Is the boy a victim of child trafficking? Can he be turned over to authorities, or will they only return him to whoever sold him? When Karin is discovered brutally murdered, Nina realizes that her life and the boy's are in jeopardy, too. In an increasingly desperate trek across Denmark, Nina tries to figure out who the boy is, where he belongs, and who exactly is trying to hunt him down.


The story starts with Nina Borg dragging out a heavy suitcase from public locker in the train station to her car in the parking lot, where she proceeds to check the contents. She gets the shock of her life when she finds a young naked boy in it – alive! All because she had received the information and request from her friend, Karin, from during her nursing school days. The mystery unfolds as the search for the boys identity leads Nina to discover that her friend Karin has been murdered. The cross country journey to solve this mystery of a little boy who doesn’t speak a language that Nina understands, will take its readers for a mighty bumpy ride.

The author style of narration is different, in the sense that, the book had a slow start. We were introduced to a lot of characters and their immediate situations at the beginning. While the first chapter dealt with the discovery of the boy in the suitcase, we are left to wonder how and why each character is involved in the plot in the subsequent chapters. The author has put in great details about the surrounding and the people and as such the book may seem a little slow to some people. For me it was an opportunity to know more and in a way to travel around Denmark. So, obviously I did enjoy the details. But at the same time I have to mention that at no point of reading the novel did I feel a ‘drag’, on the contrary, the book demanded and had my complete attention.

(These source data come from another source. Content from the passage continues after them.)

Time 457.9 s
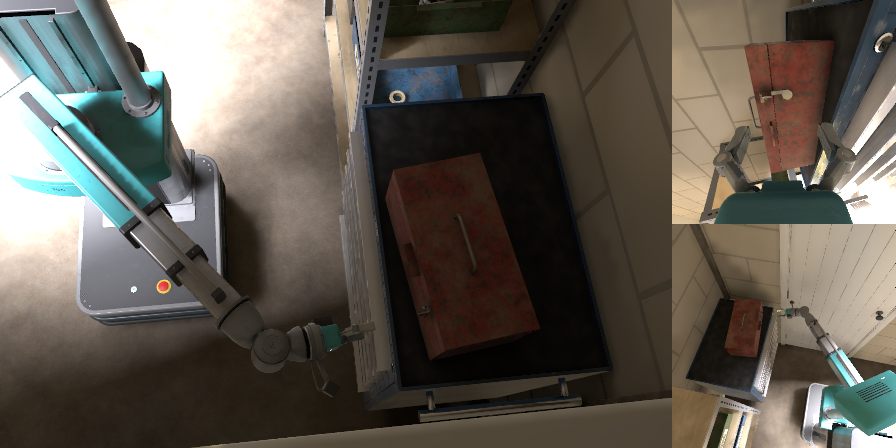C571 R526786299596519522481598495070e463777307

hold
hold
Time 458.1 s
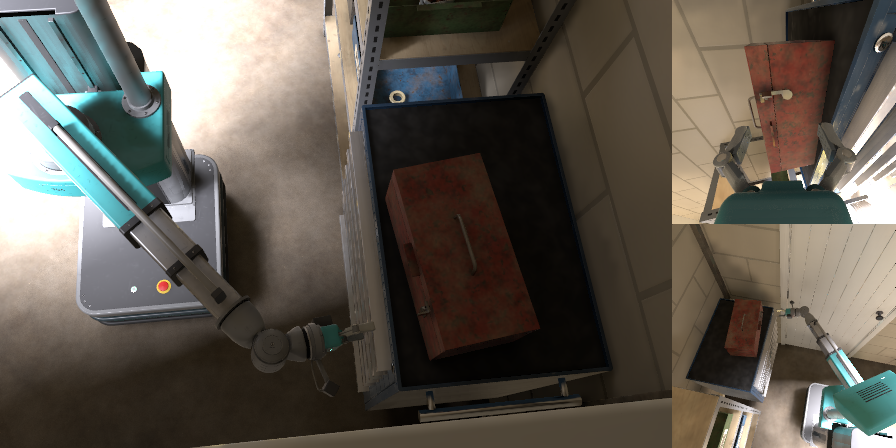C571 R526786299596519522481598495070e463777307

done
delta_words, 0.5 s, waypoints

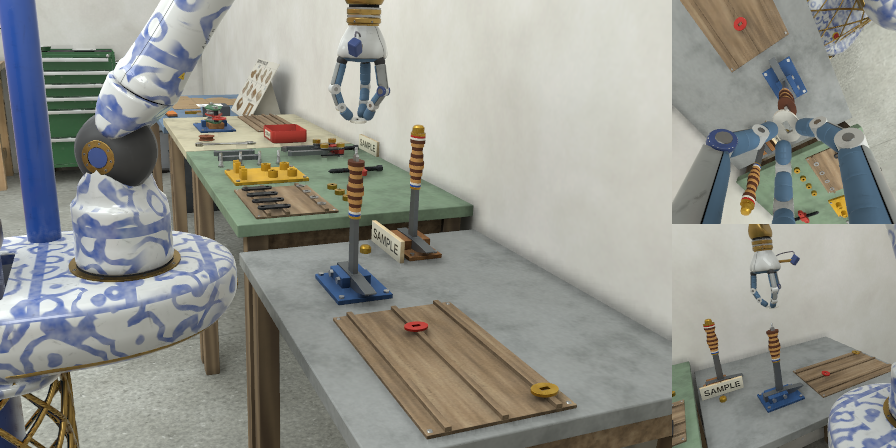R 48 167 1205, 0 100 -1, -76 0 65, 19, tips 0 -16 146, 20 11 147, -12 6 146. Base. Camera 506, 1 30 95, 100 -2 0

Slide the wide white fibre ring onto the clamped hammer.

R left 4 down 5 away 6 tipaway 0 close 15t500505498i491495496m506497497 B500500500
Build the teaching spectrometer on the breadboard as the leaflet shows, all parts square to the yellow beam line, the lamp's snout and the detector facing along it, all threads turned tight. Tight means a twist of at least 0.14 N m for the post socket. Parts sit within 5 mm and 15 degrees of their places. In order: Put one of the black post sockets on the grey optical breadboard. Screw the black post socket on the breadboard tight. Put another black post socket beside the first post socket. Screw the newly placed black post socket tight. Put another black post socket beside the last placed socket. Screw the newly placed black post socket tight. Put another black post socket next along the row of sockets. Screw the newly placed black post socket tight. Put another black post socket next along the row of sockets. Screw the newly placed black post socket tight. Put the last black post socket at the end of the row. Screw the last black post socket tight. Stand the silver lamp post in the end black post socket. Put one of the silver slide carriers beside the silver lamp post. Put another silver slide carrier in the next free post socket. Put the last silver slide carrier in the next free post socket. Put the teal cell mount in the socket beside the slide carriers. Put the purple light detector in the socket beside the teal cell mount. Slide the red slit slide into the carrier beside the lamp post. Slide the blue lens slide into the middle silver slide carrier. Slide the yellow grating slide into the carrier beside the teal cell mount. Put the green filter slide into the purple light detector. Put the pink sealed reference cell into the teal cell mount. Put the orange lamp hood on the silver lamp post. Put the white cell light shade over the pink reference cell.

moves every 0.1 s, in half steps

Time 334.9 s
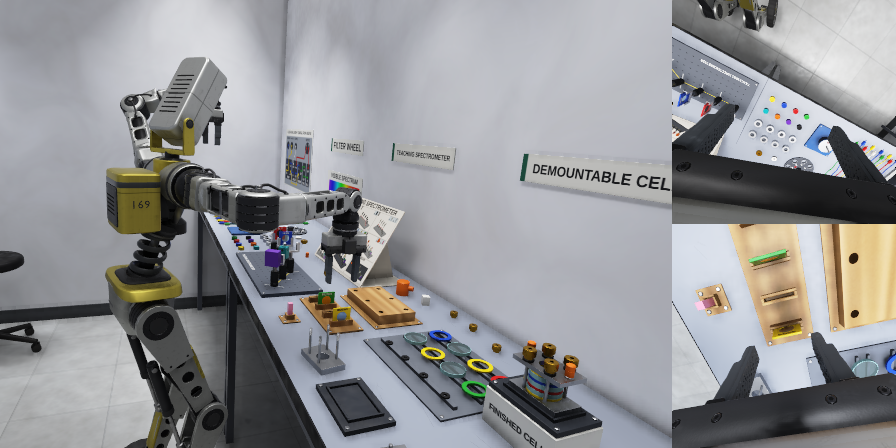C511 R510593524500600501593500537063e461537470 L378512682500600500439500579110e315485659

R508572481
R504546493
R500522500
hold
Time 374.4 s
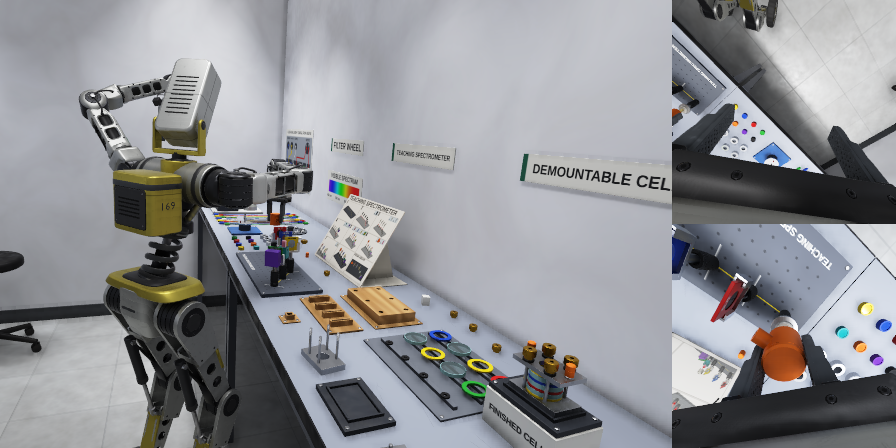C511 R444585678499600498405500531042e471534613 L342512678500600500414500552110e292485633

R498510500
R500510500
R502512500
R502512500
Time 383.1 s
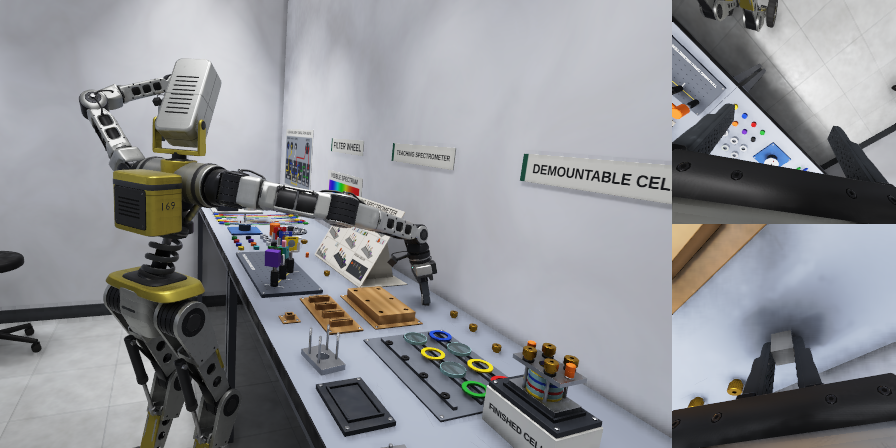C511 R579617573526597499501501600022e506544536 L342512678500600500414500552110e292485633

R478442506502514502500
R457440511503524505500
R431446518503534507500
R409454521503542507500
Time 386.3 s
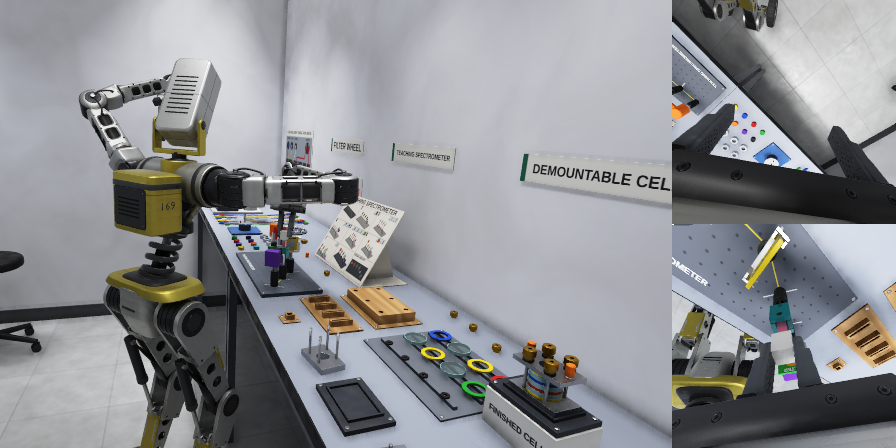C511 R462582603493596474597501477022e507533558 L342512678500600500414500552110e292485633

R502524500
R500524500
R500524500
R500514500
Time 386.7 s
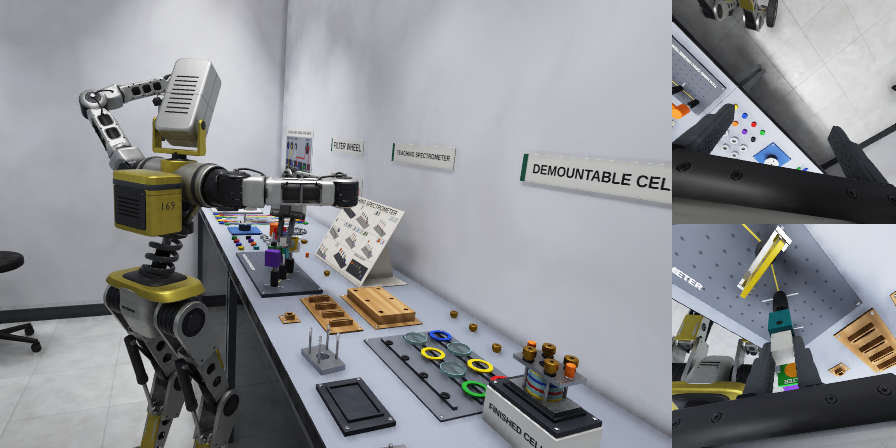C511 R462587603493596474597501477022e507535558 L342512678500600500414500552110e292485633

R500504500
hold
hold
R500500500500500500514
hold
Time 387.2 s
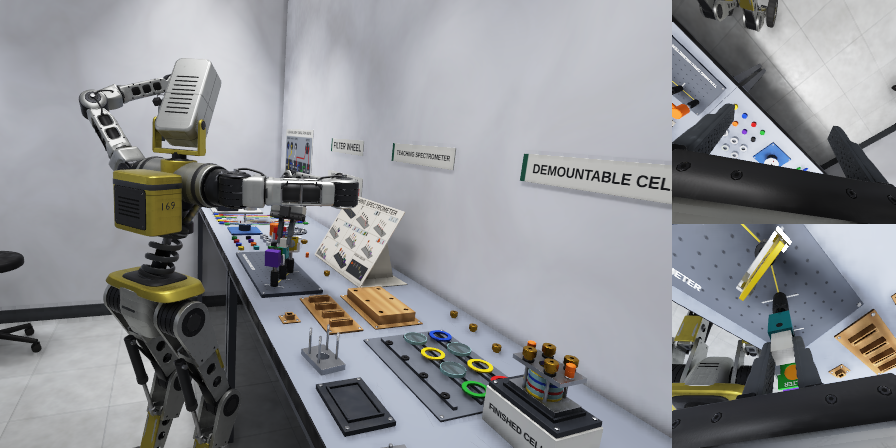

While the characters in general are well developed, I am not so sure about the protagonist Nina Borg.  Sometimes she seemed a bit contradictory and yet maybe it was her quirks that made her all the more real to me. I think I’ll wait and read more Nina Borg books before forming a complete opinion about her. But yes, I absolutely loved Sigita and I so felt for her.

While reading The Caller by Karin Fossum, I distinctly remember wondering what the Scandinavian Authors eat and breathe because they have the creepiest imagination ever! Well, my question has a bigger WHAT in it now since Lene Kaaberbøl has certainly managed to keep up the tradition and has come up with a story that almost gave me goose bumps! This is in fact the second novel this year that I have read twice in quick succession.

It seems that when it comes to Mystery/Thrillers – Scandanavian Authors are a must read – so of course I encourage you to pick up this one and give it a try.






2 comments:

  1. most amusing plot ! loved the review ..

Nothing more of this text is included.